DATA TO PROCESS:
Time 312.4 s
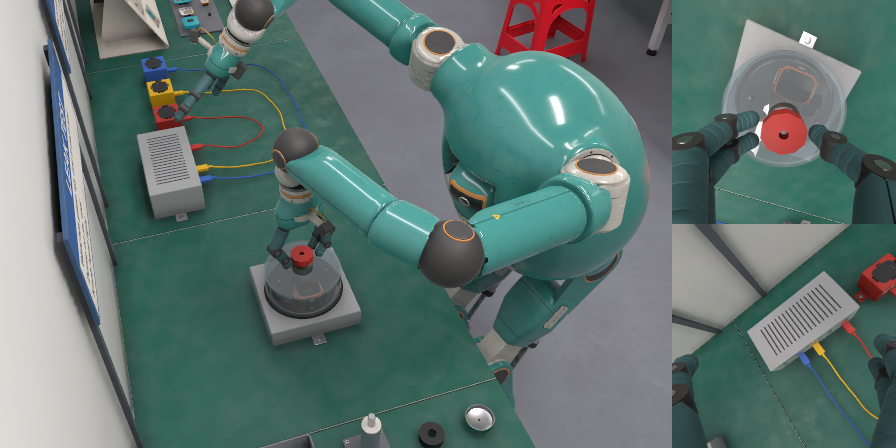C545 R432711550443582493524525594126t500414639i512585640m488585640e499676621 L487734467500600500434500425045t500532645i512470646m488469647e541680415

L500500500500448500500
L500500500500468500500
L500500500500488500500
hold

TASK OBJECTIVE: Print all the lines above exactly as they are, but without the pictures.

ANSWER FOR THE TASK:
Time 312.4 s
C545 R432711550443582493524525594126t500414639i512585640m488585640e499676621 L487734467500600500434500425045t500532645i512470646m488469647e541680415

L500500500500448500500
L500500500500468500500
L500500500500488500500
hold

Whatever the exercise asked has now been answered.